What part of the Indiana constitution applied?
The court’s analysis under the Indiana constitution is particularly interesting. Indiana’s constitutional protection in this area reads quite a bit differently than the language of the First Amendment.
Article 1, Section 9 of the Indiana constitution reads as follows:
No law shall be passed, restraining the free interchange of thought and opinion, or restricting the right to speak, write, or print, freely, on any subject whatever: but for the abuse of that right, every person shall be responsible.
The court first had to evaluate whether videos – and in particular the video at issue – were covered by the applicable Indiana constitutional provision. “Our encounters with Article 1, Section 9 have always involved words, thus invoking the ‘right to speak’ clause.” The court held that the video content was protected under the “free interchange” clause of the state’s constitution. “We understand the free interchange clause to encompass the communication of any thought or opinion, on any topic, through ‘every conceivable mode of expression.’” And the court quickly ascertained that being prosecuted for the distribution of the video was a “direct and substantial burden” on defendant’s right to self-expression.
Abuse of rights?
But defendant’s expressive activity in this case – though within his right to free interchange as expressed in the constitution – was an abuse of that right. Looking through the lens of the natural rights philosophy that informed the drafting of the Indiana constitution, the court cited to previous authority (Whittington v. State, 669 N.E.2d 1363 (Ind. 1996)) that explained how “individuals possess ‘inalienable’ freedom to do as they will, but they have collectively delegated to government a quantum of that freedom in order to advance everyone’s ‘peace, safety, and well-being.'” Thus, the court observed that the purpose of state power is “to foster an atmosphere in which individuals can fully enjoy that measure of freedom they have not delegated to government.”

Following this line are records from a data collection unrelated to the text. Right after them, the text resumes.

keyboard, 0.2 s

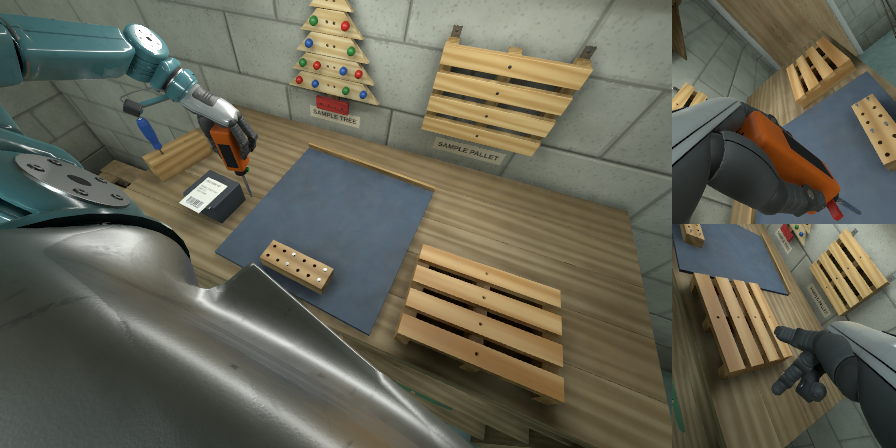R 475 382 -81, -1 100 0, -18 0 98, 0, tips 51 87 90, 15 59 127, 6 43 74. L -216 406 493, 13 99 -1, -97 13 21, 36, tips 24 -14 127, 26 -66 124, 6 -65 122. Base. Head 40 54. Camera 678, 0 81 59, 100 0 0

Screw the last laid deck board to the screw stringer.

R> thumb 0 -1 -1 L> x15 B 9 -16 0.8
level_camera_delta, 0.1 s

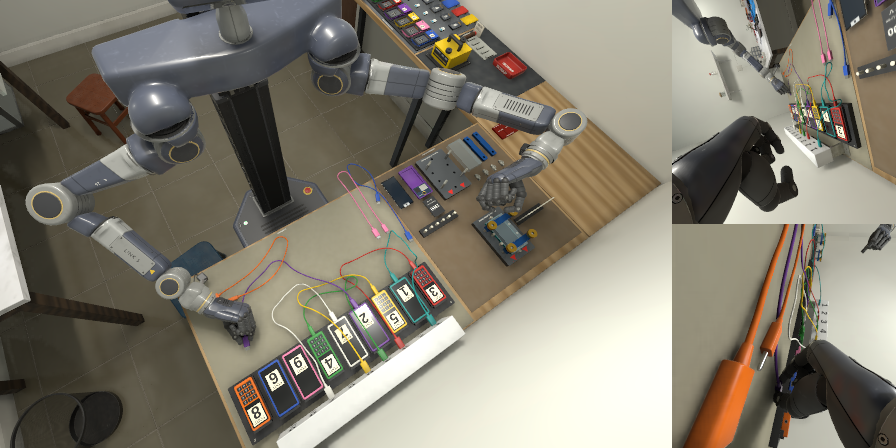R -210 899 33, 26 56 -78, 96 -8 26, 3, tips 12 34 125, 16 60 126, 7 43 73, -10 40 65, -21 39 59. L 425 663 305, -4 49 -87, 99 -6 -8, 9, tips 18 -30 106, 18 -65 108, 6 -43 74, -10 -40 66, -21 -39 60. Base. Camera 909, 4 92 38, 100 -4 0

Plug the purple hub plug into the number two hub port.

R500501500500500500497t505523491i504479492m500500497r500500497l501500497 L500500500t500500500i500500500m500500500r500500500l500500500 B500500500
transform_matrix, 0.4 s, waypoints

Citing to State v. Gerhardt, 145 Ind. 439 (Ind. 1896), the court evaluated how “[t]he State may exercise its police power to promote the health, safety, comfort, morals, and welfare of the public.” And citing to other authority, the court noted that “courts defer to legislative decisions about when to exercise the police power and typically require only that they be rational.” So the question became whether – approached from the standpoint of rationality – the statute’s restriction on the right to self-expression was appropriate to promote the health, safety, comfort, morals and welfare of the public.
Rationality favored public protection
“Under our rationality inquiry, we have no trouble concluding the impingement created by the statute is vastly outweighed by the public health, welfare, and safety served.” In reaching this conclusion, the court examined, among other things, the tremendous harms of revenge porn – including its connection to domestic violence and psychological injury. Accordingly, the court found the statute did not violate the Indiana constitution.
The court also found that the statute did not violate the First Amendment of the U.S. Constitution. It held that the statute is content-based and therefore subject to strict scrutiny. Even under this standard, the court found that it served a compelling government interest, and was narrowly tailored to achieve that compelling interest.